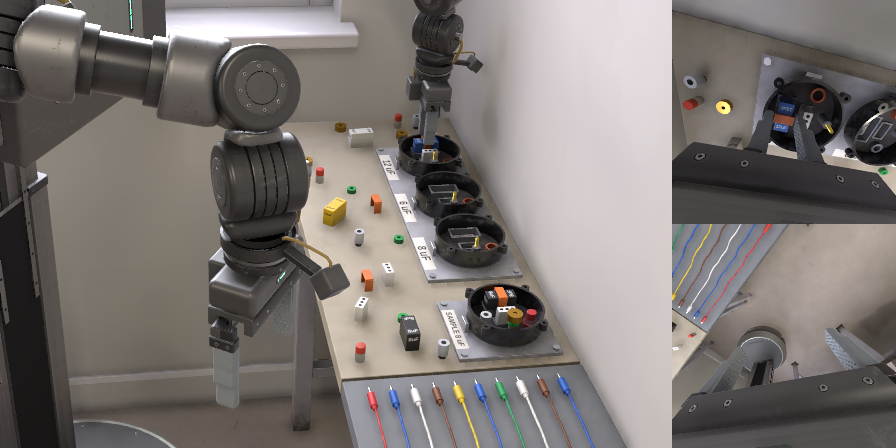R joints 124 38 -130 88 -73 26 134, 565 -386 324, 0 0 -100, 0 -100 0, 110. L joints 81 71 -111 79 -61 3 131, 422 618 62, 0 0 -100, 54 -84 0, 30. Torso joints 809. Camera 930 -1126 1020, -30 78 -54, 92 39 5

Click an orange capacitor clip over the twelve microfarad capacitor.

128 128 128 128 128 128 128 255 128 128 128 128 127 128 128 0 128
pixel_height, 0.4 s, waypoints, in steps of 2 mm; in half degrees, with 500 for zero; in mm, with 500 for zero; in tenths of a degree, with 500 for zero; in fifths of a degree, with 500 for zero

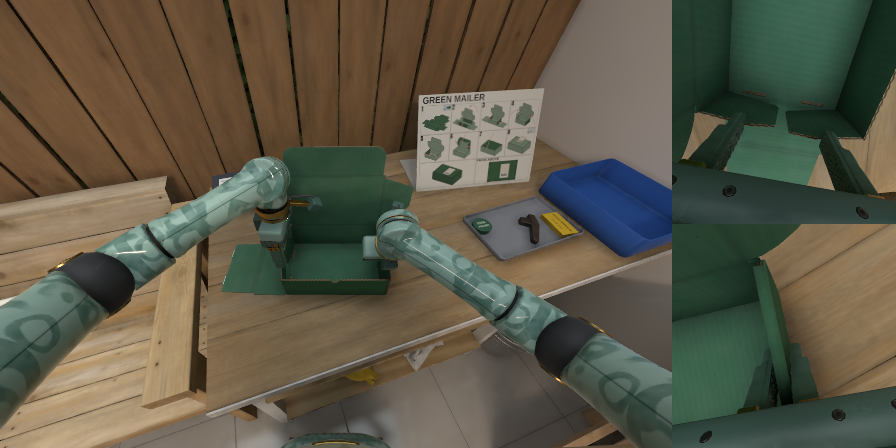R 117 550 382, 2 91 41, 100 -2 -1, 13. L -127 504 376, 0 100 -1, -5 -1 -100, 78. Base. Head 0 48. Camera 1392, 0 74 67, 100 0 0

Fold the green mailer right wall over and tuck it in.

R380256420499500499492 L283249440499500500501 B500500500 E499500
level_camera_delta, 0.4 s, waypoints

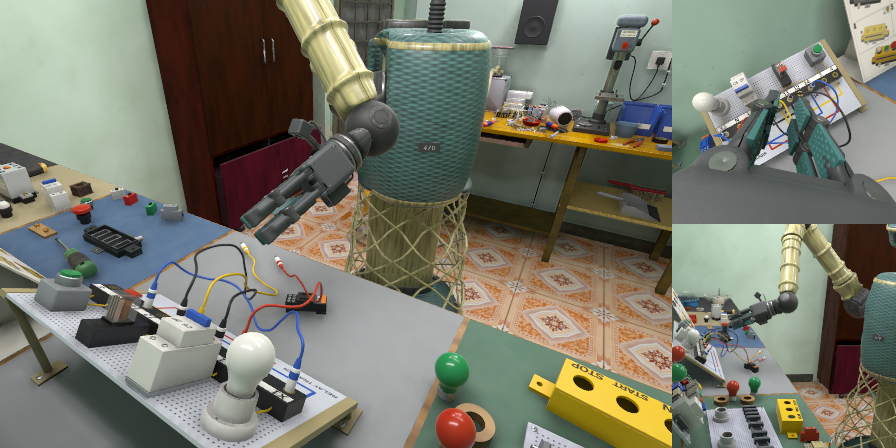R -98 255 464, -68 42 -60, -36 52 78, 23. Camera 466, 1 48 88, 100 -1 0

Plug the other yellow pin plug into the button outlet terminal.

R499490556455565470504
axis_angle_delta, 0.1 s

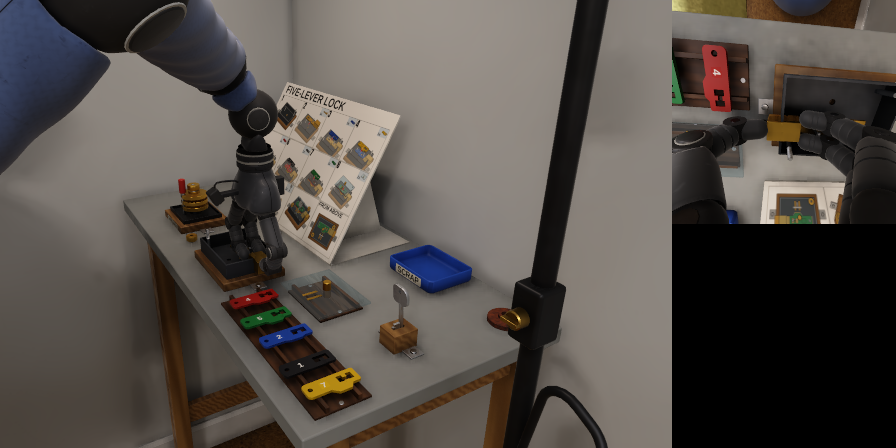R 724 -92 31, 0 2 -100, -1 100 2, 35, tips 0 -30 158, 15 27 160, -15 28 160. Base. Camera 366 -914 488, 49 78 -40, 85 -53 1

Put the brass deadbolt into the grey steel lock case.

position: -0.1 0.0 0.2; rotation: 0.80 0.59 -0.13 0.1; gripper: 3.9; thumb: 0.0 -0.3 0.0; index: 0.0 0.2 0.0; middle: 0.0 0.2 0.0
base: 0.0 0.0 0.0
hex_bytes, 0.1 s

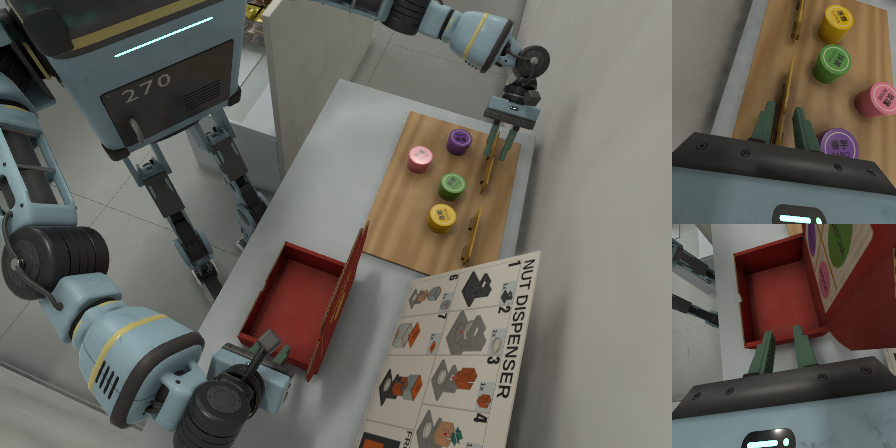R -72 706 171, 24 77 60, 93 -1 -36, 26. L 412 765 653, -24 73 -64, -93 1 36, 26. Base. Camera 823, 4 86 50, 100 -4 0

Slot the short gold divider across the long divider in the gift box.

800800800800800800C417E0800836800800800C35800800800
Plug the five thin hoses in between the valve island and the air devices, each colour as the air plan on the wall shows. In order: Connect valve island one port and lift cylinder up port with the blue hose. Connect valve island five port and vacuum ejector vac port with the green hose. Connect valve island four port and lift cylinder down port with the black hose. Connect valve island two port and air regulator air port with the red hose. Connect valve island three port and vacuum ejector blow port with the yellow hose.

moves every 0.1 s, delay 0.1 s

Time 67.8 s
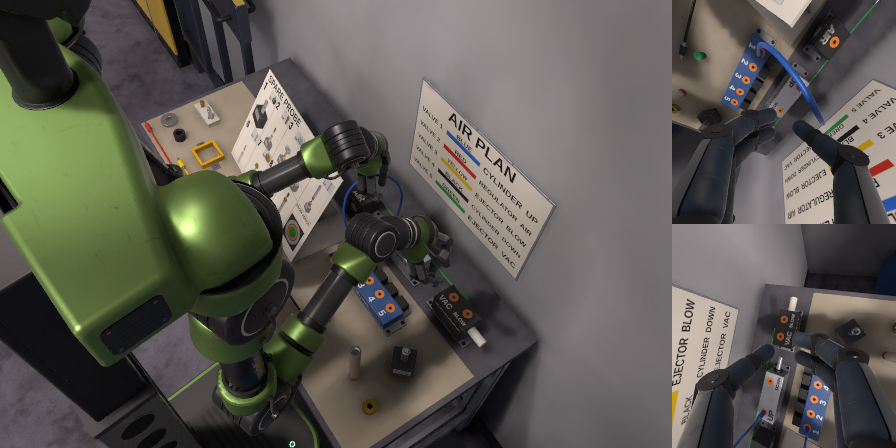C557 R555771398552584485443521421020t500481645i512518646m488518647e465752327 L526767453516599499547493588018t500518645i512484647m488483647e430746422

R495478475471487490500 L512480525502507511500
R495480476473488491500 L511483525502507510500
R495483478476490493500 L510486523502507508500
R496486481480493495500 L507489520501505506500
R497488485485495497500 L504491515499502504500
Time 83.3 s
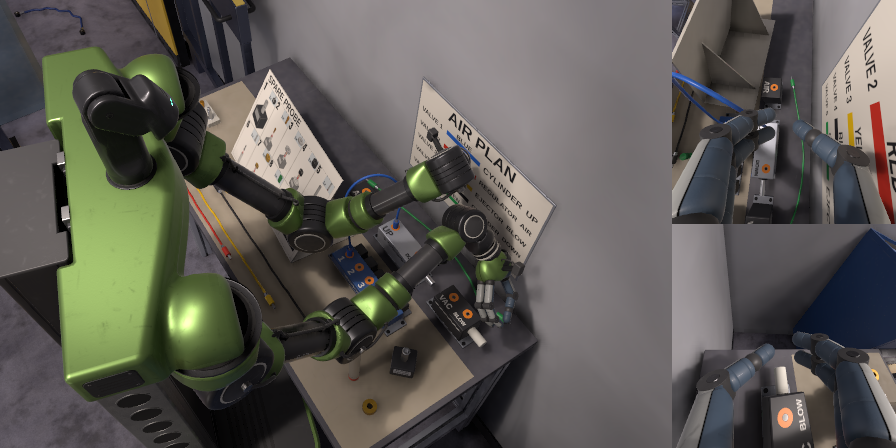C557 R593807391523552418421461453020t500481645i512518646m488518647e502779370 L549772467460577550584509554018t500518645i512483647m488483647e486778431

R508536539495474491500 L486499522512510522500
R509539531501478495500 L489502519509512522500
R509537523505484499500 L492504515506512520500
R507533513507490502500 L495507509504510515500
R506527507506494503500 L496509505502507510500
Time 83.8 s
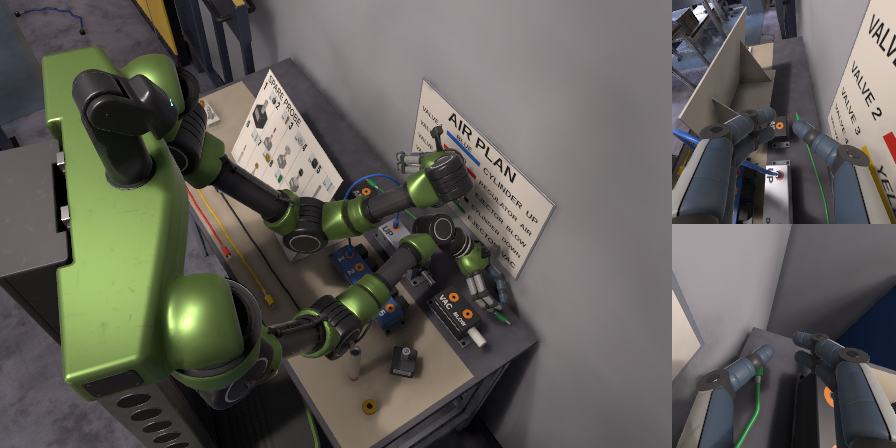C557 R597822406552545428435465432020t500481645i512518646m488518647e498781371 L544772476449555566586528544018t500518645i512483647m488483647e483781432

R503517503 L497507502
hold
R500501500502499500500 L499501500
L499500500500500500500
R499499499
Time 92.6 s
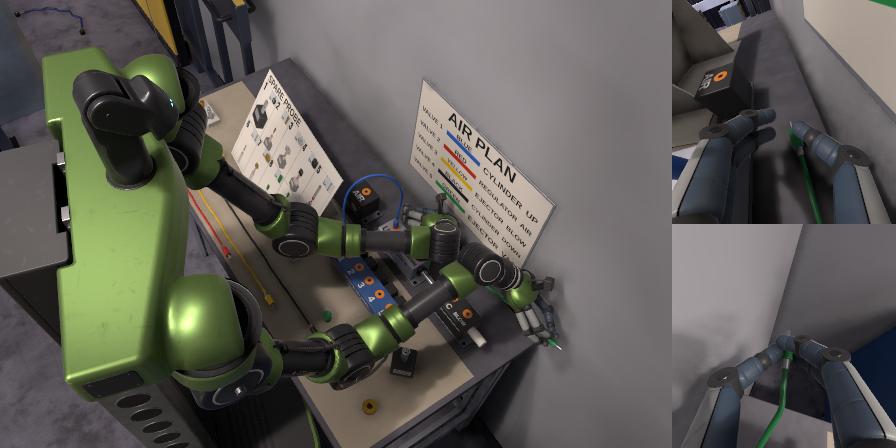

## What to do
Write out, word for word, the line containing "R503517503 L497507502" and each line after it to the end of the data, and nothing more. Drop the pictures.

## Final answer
R503517503 L497507502
hold
R500501500502499500500 L499501500
L499500500500500500500
R499499499
Time 92.6 s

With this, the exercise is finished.